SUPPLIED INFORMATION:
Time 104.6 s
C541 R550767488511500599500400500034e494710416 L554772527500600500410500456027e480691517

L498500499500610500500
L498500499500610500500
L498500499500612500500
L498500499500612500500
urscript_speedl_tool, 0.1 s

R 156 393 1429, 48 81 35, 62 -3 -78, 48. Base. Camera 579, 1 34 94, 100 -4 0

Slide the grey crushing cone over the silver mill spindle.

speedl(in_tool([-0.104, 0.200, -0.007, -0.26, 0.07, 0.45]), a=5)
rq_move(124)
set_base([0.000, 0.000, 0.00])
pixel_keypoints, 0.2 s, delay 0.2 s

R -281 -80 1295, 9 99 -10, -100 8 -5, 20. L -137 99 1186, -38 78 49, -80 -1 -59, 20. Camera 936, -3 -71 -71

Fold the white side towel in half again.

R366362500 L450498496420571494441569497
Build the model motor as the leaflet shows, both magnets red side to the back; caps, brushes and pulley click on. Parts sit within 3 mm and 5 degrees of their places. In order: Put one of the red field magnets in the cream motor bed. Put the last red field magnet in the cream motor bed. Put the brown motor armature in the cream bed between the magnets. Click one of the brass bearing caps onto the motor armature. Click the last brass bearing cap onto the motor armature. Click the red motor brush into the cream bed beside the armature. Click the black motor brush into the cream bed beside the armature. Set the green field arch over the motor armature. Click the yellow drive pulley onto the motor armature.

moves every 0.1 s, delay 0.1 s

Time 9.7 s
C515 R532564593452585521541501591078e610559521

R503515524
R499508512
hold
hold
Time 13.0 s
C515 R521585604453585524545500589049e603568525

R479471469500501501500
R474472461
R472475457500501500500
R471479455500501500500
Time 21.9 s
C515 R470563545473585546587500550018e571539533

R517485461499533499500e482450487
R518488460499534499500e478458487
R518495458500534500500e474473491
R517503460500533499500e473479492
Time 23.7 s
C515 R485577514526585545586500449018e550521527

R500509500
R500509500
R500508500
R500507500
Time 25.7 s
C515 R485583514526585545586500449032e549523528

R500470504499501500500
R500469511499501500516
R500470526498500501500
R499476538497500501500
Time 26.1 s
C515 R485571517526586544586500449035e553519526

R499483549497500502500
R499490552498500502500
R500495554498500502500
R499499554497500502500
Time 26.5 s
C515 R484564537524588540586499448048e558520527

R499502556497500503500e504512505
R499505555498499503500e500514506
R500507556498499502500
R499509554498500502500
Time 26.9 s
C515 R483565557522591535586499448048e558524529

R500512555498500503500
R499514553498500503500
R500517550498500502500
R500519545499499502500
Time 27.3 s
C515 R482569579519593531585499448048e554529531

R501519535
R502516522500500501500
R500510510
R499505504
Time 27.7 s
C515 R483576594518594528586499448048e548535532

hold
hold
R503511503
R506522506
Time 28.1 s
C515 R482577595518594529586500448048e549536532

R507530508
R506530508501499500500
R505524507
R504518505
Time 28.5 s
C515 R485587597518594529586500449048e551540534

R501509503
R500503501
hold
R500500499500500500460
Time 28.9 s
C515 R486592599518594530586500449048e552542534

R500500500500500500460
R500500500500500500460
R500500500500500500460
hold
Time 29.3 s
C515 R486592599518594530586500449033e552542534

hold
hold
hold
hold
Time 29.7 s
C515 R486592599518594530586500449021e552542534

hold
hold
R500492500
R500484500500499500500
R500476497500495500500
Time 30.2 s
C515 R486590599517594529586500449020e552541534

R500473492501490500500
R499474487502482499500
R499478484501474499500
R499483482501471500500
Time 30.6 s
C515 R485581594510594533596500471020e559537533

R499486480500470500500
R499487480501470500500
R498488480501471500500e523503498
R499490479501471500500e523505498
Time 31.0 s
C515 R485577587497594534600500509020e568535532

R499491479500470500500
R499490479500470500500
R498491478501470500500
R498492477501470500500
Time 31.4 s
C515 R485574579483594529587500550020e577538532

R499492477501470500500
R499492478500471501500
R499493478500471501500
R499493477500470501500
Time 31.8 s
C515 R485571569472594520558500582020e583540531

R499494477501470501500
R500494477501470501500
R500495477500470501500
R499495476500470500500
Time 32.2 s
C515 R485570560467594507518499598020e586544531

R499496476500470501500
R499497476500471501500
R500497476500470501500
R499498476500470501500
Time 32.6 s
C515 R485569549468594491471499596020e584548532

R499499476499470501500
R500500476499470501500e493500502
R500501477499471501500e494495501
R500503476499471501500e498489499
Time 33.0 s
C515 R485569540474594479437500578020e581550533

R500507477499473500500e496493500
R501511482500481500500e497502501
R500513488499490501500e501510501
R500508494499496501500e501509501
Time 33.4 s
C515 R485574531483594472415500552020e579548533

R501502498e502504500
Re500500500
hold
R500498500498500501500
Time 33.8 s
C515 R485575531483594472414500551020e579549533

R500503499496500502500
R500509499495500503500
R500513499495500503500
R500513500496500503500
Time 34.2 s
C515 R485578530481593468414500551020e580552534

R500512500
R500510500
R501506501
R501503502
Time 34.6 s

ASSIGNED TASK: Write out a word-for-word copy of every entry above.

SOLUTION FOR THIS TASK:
Time 104.6 s
C541 R550767488511500599500400500034e494710416 L554772527500600500410500456027e480691517

L498500499500610500500
L498500499500610500500
L498500499500612500500
L498500499500612500500
urscript_speedl_tool, 0.1 s

R 156 393 1429, 48 81 35, 62 -3 -78, 48. Base. Camera 579, 1 34 94, 100 -4 0

Slide the grey crushing cone over the silver mill spindle.

speedl(in_tool([-0.104, 0.200, -0.007, -0.26, 0.07, 0.45]), a=5)
rq_move(124)
set_base([0.000, 0.000, 0.00])
pixel_keypoints, 0.2 s, delay 0.2 s

R -281 -80 1295, 9 99 -10, -100 8 -5, 20. L -137 99 1186, -38 78 49, -80 -1 -59, 20. Camera 936, -3 -71 -71

Fold the white side towel in half again.

R366362500 L450498496420571494441569497
Build the model motor as the leaflet shows, both magnets red side to the back; caps, brushes and pulley click on. Parts sit within 3 mm and 5 degrees of their places. In order: Put one of the red field magnets in the cream motor bed. Put the last red field magnet in the cream motor bed. Put the brown motor armature in the cream bed between the magnets. Click one of the brass bearing caps onto the motor armature. Click the last brass bearing cap onto the motor armature. Click the red motor brush into the cream bed beside the armature. Click the black motor brush into the cream bed beside the armature. Set the green field arch over the motor armature. Click the yellow drive pulley onto the motor armature.

moves every 0.1 s, delay 0.1 s

Time 9.7 s
C515 R532564593452585521541501591078e610559521

R503515524
R499508512
hold
hold
Time 13.0 s
C515 R521585604453585524545500589049e603568525

R479471469500501501500
R474472461
R472475457500501500500
R471479455500501500500
Time 21.9 s
C515 R470563545473585546587500550018e571539533

R517485461499533499500e482450487
R518488460499534499500e478458487
R518495458500534500500e474473491
R517503460500533499500e473479492
Time 23.7 s
C515 R485577514526585545586500449018e550521527

R500509500
R500509500
R500508500
R500507500
Time 25.7 s
C515 R485583514526585545586500449032e549523528

R500470504499501500500
R500469511499501500516
R500470526498500501500
R499476538497500501500
Time 26.1 s
C515 R485571517526586544586500449035e553519526

R499483549497500502500
R499490552498500502500
R500495554498500502500
R499499554497500502500
Time 26.5 s
C515 R484564537524588540586499448048e558520527

R499502556497500503500e504512505
R499505555498499503500e500514506
R500507556498499502500
R499509554498500502500
Time 26.9 s
C515 R483565557522591535586499448048e558524529

R500512555498500503500
R499514553498500503500
R500517550498500502500
R500519545499499502500
Time 27.3 s
C515 R482569579519593531585499448048e554529531

R501519535
R502516522500500501500
R500510510
R499505504
Time 27.7 s
C515 R483576594518594528586499448048e548535532

hold
hold
R503511503
R506522506
Time 28.1 s
C515 R482577595518594529586500448048e549536532

R507530508
R506530508501499500500
R505524507
R504518505
Time 28.5 s
C515 R485587597518594529586500449048e551540534

R501509503
R500503501
hold
R500500499500500500460
Time 28.9 s
C515 R486592599518594530586500449048e552542534

R500500500500500500460
R500500500500500500460
R500500500500500500460
hold
Time 29.3 s
C515 R486592599518594530586500449033e552542534

hold
hold
hold
hold
Time 29.7 s
C515 R486592599518594530586500449021e552542534

hold
hold
R500492500
R500484500500499500500
R500476497500495500500
Time 30.2 s
C515 R486590599517594529586500449020e552541534

R500473492501490500500
R499474487502482499500
R499478484501474499500
R499483482501471500500
Time 30.6 s
C515 R485581594510594533596500471020e559537533

R499486480500470500500
R499487480501470500500
R498488480501471500500e523503498
R499490479501471500500e523505498
Time 31.0 s
C515 R485577587497594534600500509020e568535532

R499491479500470500500
R499490479500470500500
R498491478501470500500
R498492477501470500500
Time 31.4 s
C515 R485574579483594529587500550020e577538532

R499492477501470500500
R499492478500471501500
R499493478500471501500
R499493477500470501500
Time 31.8 s
C515 R485571569472594520558500582020e583540531

R499494477501470501500
R500494477501470501500
R500495477500470501500
R499495476500470500500
Time 32.2 s
C515 R485570560467594507518499598020e586544531

R499496476500470501500
R499497476500471501500
R500497476500470501500
R499498476500470501500
Time 32.6 s
C515 R485569549468594491471499596020e584548532

R499499476499470501500
R500500476499470501500e493500502
R500501477499471501500e494495501
R500503476499471501500e498489499
Time 33.0 s
C515 R485569540474594479437500578020e581550533

R500507477499473500500e496493500
R501511482500481500500e497502501
R500513488499490501500e501510501
R500508494499496501500e501509501
Time 33.4 s
C515 R485574531483594472415500552020e579548533

R501502498e502504500
Re500500500
hold
R500498500498500501500
Time 33.8 s
C515 R485575531483594472414500551020e579549533

R500503499496500502500
R500509499495500503500
R500513499495500503500
R500513500496500503500
Time 34.2 s
C515 R485578530481593468414500551020e580552534

R500512500
R500510500
R501506501
R501503502
Time 34.6 s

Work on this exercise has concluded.